Sebagaimana diketahui, silaturahmi dan obrolan yangg diprakarsai Forum Tanah Air di Hotel Grand Kemang, Jakarta pada Sabtu, 28 September 2024, diserang sekelompok orang sebelum aktivitas dimulai. Mereka merobek backdrop, mematahkan tiang mikrofon dan merusak layar LCD Proyektor.

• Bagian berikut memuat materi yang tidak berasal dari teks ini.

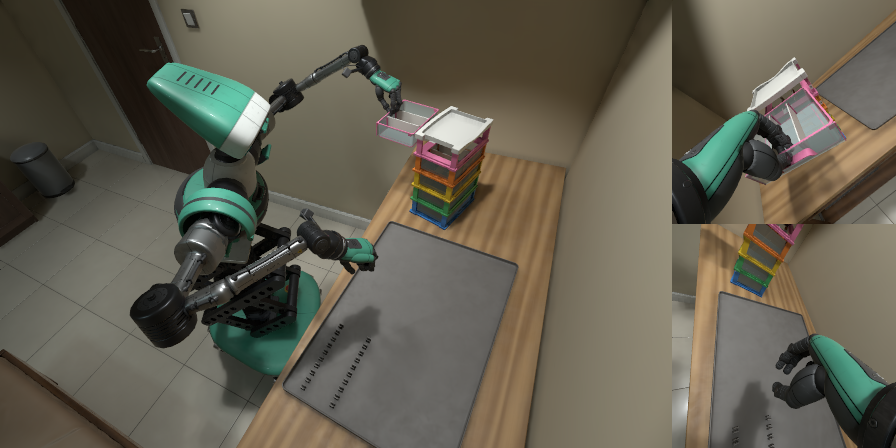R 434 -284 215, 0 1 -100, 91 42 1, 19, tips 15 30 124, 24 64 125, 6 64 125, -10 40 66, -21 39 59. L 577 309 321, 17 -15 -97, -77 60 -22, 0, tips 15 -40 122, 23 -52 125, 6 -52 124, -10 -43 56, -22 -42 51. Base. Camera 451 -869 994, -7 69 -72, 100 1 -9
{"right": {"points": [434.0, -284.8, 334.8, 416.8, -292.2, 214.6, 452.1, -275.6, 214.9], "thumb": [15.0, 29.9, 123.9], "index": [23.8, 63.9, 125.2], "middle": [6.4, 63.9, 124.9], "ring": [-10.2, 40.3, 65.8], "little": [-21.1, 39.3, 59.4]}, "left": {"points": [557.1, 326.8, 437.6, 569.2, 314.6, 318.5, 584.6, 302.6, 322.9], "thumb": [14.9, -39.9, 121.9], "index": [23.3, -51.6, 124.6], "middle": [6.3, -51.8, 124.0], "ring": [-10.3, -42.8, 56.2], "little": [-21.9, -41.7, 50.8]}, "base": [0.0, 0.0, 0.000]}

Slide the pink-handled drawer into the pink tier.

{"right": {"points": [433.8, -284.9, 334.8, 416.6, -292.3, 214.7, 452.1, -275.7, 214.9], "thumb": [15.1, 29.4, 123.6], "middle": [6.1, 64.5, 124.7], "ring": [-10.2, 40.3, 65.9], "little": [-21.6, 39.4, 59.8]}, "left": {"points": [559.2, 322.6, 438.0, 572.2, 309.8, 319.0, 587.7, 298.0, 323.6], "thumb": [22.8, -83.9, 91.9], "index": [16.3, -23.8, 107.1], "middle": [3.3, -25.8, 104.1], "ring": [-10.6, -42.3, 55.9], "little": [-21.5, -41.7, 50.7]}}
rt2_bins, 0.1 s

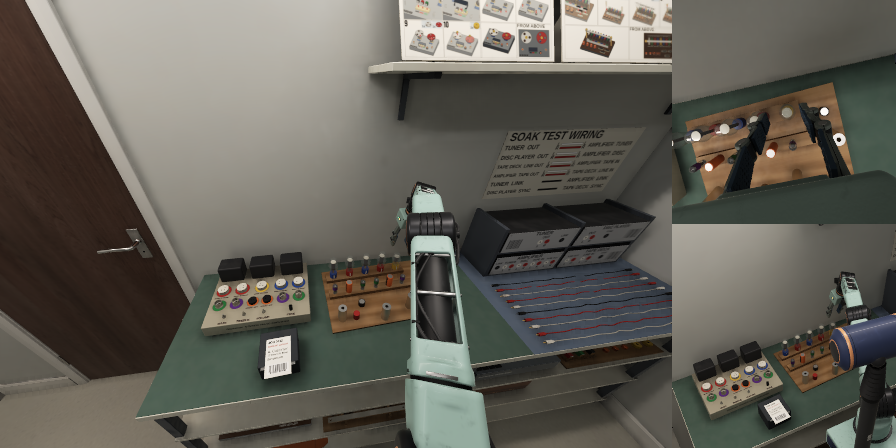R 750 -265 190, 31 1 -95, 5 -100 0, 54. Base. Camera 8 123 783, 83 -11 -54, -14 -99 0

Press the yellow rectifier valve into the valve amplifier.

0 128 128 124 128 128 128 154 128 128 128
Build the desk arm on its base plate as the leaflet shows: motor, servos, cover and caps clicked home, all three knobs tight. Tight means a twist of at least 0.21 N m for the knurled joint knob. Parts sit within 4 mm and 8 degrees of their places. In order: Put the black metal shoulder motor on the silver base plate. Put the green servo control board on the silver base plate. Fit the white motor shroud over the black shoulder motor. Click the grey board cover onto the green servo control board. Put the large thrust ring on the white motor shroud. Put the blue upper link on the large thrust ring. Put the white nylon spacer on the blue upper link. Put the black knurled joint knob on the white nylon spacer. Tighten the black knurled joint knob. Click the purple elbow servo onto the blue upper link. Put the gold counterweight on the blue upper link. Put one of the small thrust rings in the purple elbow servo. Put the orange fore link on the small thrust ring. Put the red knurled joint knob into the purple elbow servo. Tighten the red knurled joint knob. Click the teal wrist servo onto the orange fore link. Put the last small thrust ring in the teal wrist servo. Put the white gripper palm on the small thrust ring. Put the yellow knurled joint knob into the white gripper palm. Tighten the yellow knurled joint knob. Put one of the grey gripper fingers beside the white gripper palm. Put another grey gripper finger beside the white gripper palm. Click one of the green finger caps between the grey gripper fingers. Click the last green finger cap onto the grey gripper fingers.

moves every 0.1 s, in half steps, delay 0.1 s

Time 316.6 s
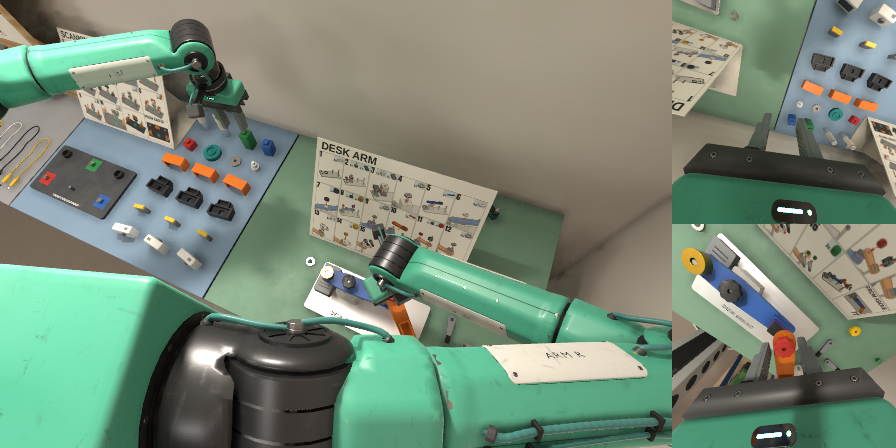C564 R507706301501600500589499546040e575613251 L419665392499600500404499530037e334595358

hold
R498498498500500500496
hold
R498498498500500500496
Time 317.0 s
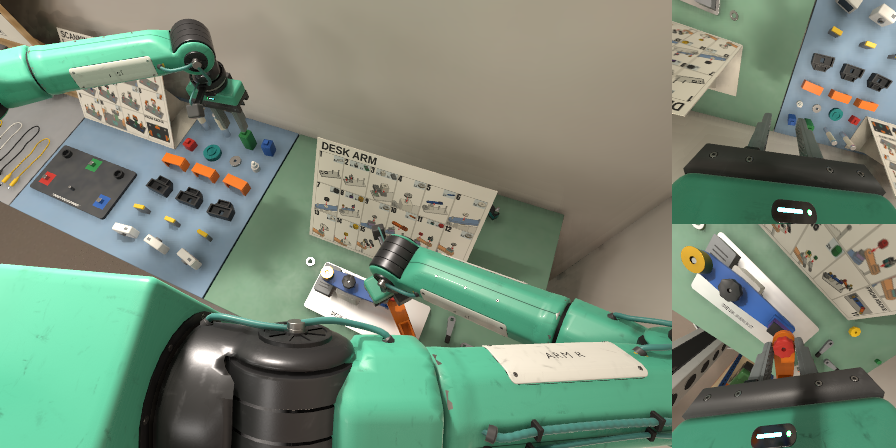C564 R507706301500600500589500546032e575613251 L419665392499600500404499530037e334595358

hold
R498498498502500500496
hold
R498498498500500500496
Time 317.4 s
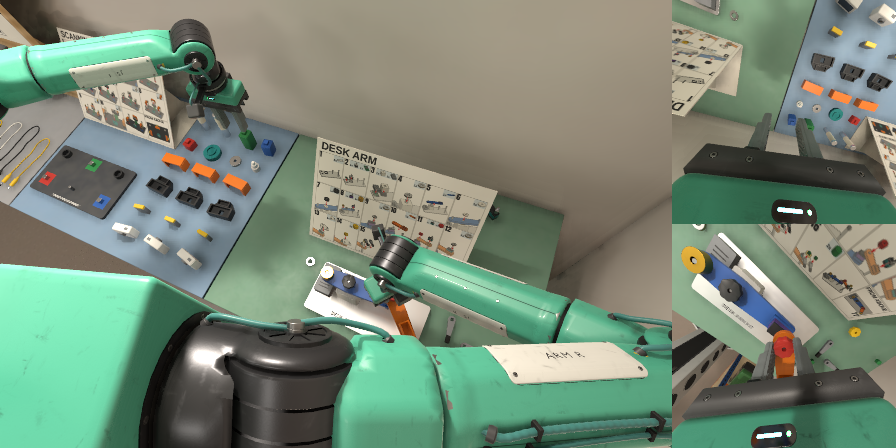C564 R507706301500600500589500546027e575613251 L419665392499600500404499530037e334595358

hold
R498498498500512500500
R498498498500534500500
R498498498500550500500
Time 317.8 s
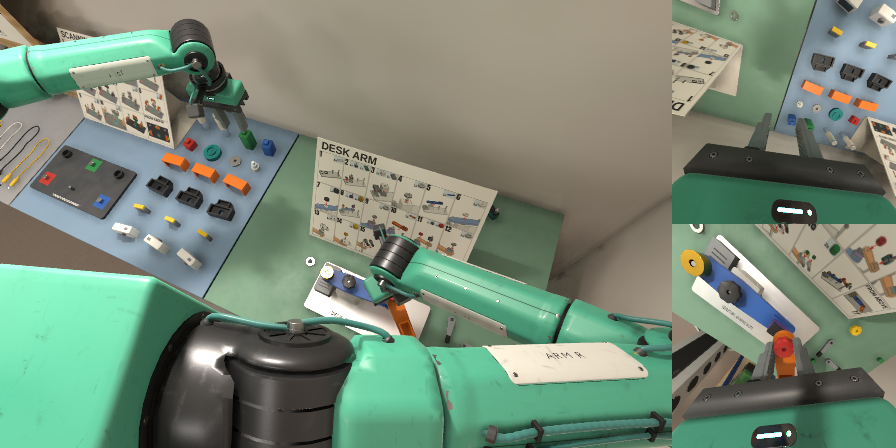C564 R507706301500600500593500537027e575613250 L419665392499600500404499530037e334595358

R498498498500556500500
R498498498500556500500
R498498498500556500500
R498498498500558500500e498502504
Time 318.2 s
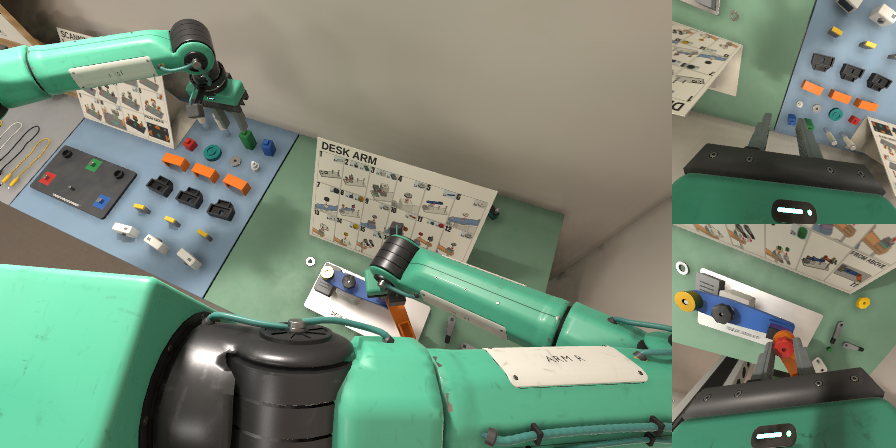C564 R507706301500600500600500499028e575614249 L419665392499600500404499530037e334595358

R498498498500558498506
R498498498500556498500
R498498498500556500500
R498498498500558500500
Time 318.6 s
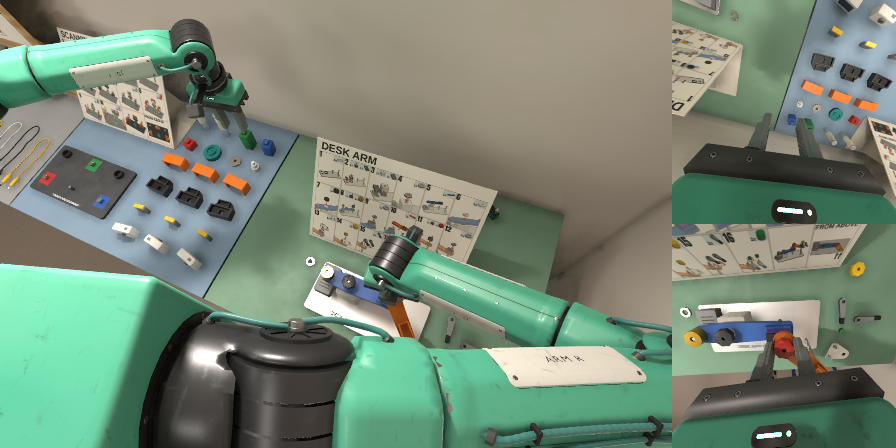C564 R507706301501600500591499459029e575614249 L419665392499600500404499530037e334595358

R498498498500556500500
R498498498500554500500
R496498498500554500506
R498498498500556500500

Kelompok tak dikenal itu juga menakut-nakuti dengan meneriaki dan mengacungkan telunjuk ke arah peserta diskusi. Padahal, aktivitas itu rencananya menghadirkan sejumlah tokoh seperti Din Syamsuddin, Refly Harun, Said Didu dan tokoh lainnya untuk membahas isu-isu kebangsaan kini.
“Umat sekarang ini kudu bangkit, kebaikan-kebaikan yangg mau dilakukan malah dijahati. Coba lihat obrolan pak Din, dijahati, dibubarkan,” kata Ambo Asse.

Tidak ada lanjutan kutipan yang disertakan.